The study highlights significant variability in hospital-level strategies for treating CLTI despite both endovascular and surgical options being widely available. What do you think drives this variation in practice and how might it impact patient outcomes?
I think how the vascular community is set up in this country is that each region and even each local city or rural community has a different point person for vascular care. We know that up to two-thirds of counties in the US don't have a practicing vascular surgeon right now, and there are still a lot of gaps in overall vascular providers, irrespective of the specialty. So, I think there are some areas where you have one provider, whether it happens to be the vascular surgeon or an interventional or endovascular provider, and that drives how practices are done, maybe a little bit more on the endovascular side with the endovascular operator, more on the surgical side with the surgical operator. But one thing that we really wanted to focus on in this study was what happens at hospitals where you have both? We looked only at hospitals that were able to offer surgical intervention and also provided endovascular therapies. And we saw there are a lot of differences. There are a lot of surgeries done at centers that have high surgical volumes. There are a lot of endovascular centers that have high endo volumes, as expected. So, how do those drive outcomes for CLTI patients was the real question.

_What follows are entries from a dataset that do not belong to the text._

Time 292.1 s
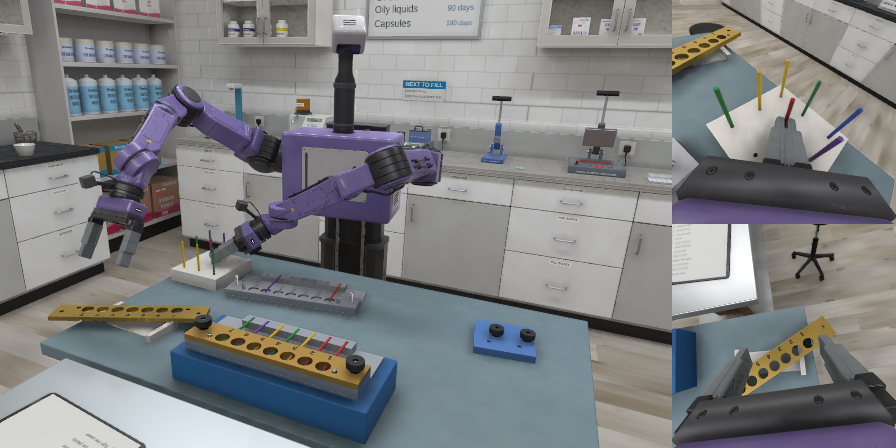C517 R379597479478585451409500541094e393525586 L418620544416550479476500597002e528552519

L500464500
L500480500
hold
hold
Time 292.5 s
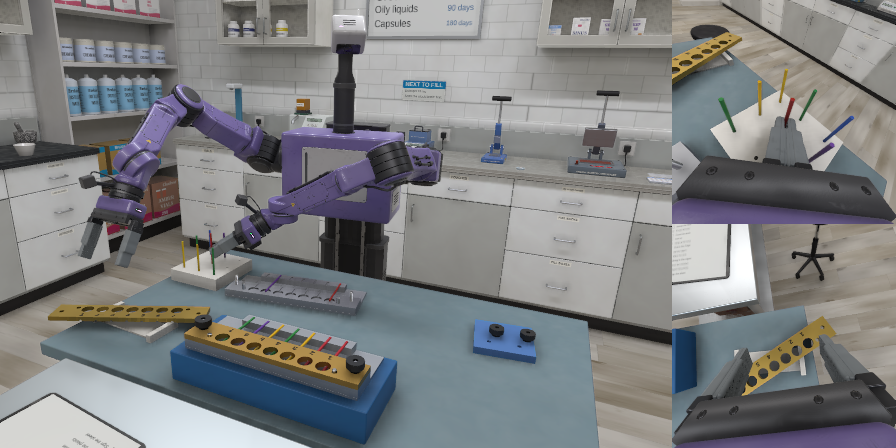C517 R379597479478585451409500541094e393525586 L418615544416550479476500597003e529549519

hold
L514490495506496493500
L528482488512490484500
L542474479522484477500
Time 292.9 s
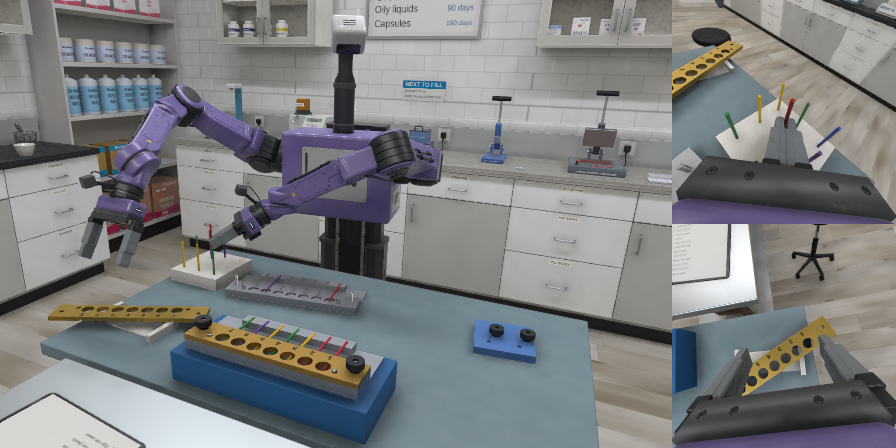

At hospitals that leaned more heavily on endovascular treatment, patients seemed to do better in terms of avoiding major amputation. But they also had more repeat procedures. How should clinicians balance these tradeoffs when making decisions about the initial revascularization strategy for patients with CLTI?
How you look at repeat revascularization depends on the individual. On the one hand, what we learned from BEST-CLI is that you experience much more durable results among patients who received surgical bypass with a venous conduit. But that doesn’t necessarily mean the endo failed in the true sense of what an endo program is. Sometimes we do endo and we treat as much as we can, and we know that we are going to see how the patient does. They might have to come back for a touch-up, they might have to come back for another intervention, and that is part of this strategy here. When you can do these procedures safely, and in our practice almost all our patients go home the same day, patients might say, "You know what, I would be more interested in an endovascular procedure, no surgery, no hospitalization, even if I had to come back for another procedure as part of it,” they might be more interested in that than an open surgical procedure with anesthesia and a surgical wound and maybe a rehabilitation stay. Interestingly, in BEST-CLI, despite patients having fewer repeat interventions in the surgical arm, the quality-of-life measures were similar between surgical and endovascular strategy at 1 year.
Overall, I think of this as committing to getting the optimal end result. If repeat revascularization is necessary for an endo program, then these centers are going to dedicate the time, whether it is one procedure or multiple procedures, to get you that result of keeping your limb intact. I think of it as part of the comprehensive program.
Given the improved outcomes at high-volume and endovascular centers, do you think we should be moving toward more centralized care for CLTI, or at least in standardization?
I think we should be individualizing treatment plans not only based on the anatomy of the arterial disease or degree of tissue loss, as well as the patient comorbidities, but also the real expertise that is available at the center. If we have a very well-regarded surgical program with really well-trained surgeons and the patient is a good surgical candidate with a healthy conduit, the patient should get bypass surgery. On the other hand, we might have centers that have a really strong multidisciplinary high-volume endovascular program, and these centers performed well at improving limb outcomes.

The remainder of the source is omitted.